Letter #4: 5/29/20
Stories of A Lifetime Presents: “The Letters”
Community correspondence sparked from the isolating 2020 pandemic focused on easing the burden of loneliness.
Hello, my name is Holly. I am 40 years old and a single mom of a 9-year old boy named Easton. His father, Brian, passed away from cancer two years ago. I enjoy writing, I love history, and I like being a helpful, involved community member. I keep thinking about my grandma, and if she were alive today how lonely she would be because of this pandemic. I know receiving a letter would turn her day around. It wouldn’t matter if the writing was profound or merely about what I ate for dinner. Knowing someone cared to communicate would bring instant joy. So, my friend, I’d like to write some letters to you. I know they will help me feel useful and less lonely. I hope these letters are helpful to you and that they spark you to reminisce about your own life, love, and good times.
May 29th, 2020
The weeks have gone quickly and we have now been home for 11 weeks due to the pandemic. My son has another week and a half of third grade left. He has to do what is called e-learning on the computer at home. He enjoyed it for many weeks and was excited with the newness of the independence and responsibility. However, he is now quite ready for it all to be done. I don’t blame him. It has been a lot for kids to all of a sudden be home and not have their routines or be able to play with their friends.

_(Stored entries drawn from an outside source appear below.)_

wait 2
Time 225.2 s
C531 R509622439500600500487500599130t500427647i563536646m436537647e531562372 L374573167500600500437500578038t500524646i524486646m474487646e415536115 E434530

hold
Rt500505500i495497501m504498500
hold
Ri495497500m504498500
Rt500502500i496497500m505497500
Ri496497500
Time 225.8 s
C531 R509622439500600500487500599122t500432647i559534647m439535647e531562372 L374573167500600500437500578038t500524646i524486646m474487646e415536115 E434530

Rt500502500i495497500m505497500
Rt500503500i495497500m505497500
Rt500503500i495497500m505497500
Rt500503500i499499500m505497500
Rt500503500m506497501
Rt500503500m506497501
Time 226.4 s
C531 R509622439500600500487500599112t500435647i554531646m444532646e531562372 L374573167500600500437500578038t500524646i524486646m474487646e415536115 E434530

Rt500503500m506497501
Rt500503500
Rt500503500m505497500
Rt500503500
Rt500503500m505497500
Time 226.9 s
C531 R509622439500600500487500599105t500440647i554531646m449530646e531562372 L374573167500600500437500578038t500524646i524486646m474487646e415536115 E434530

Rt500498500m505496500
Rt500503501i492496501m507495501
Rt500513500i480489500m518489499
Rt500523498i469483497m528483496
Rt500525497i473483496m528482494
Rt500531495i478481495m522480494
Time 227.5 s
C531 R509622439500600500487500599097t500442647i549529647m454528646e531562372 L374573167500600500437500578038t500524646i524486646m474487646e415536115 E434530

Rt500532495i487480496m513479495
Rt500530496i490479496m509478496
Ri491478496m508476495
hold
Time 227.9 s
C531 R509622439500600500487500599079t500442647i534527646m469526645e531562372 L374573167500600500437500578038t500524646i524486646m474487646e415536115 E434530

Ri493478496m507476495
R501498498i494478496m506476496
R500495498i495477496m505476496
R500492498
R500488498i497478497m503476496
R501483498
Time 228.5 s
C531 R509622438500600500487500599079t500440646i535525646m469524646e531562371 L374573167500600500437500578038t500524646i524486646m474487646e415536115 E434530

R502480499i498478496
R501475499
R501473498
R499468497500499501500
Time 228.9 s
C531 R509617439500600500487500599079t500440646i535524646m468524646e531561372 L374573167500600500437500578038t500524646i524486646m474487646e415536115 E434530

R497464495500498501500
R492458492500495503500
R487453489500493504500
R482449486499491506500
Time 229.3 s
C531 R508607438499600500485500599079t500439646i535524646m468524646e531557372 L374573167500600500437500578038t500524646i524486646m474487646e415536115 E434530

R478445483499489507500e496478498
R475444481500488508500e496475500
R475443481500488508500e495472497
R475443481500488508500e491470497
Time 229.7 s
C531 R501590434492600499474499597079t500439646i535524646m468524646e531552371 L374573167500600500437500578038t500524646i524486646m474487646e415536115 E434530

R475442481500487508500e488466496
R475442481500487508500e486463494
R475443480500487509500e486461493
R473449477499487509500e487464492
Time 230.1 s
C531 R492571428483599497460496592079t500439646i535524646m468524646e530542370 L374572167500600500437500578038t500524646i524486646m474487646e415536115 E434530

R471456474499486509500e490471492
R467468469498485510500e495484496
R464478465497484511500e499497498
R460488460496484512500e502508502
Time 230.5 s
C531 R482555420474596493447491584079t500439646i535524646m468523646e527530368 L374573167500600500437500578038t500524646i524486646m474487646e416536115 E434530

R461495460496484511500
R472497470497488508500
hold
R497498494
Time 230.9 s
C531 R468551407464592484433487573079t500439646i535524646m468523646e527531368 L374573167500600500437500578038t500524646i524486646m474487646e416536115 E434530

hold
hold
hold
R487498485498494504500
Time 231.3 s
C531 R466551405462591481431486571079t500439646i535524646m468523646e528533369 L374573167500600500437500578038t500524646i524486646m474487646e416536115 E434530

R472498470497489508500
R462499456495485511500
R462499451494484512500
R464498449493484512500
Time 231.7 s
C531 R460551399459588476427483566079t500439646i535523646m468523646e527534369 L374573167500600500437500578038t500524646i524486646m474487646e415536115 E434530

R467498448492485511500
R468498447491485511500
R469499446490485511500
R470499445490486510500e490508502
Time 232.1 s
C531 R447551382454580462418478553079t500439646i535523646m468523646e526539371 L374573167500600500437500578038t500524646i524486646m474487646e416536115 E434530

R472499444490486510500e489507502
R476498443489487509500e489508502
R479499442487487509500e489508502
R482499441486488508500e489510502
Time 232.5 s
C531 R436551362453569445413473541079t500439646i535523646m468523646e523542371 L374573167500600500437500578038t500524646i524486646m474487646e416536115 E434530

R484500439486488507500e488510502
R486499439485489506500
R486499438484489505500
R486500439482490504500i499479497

My mom attended the “old” St. Peter’s in Kenosha, WI which was a four-room school house. There were two grades per room and only 12 in her class- 3 boys and 9 girls. Nowadays that concept seems so primitive. It’s hard to fully grasp how much has changed in just one generation. My mom loved her small school experience and says that she and the few kids from the “old” school were always at the top of their class when they moved on to attend the big high school with over 400 students per class. There is a lot to be said for the individual attention they probably received with the tiny class sizes during their formative years. What were your school years like? Did you attend a one-room school house? Were you a teacher?
What was your favorite subject? My son will tell you his favorite subjects are lunch and recess. Silly boy! I always enjoyed math. In my yard I just made a circle of decorative bricks around a beautiful birch tree and filled in between the tree and the bricks with fresh mulch. It looks very nice. I told my son if he thinks he’ll never use geometry in real life to look at what I just made- a circle! He didn’t seem all that impressed. Haha!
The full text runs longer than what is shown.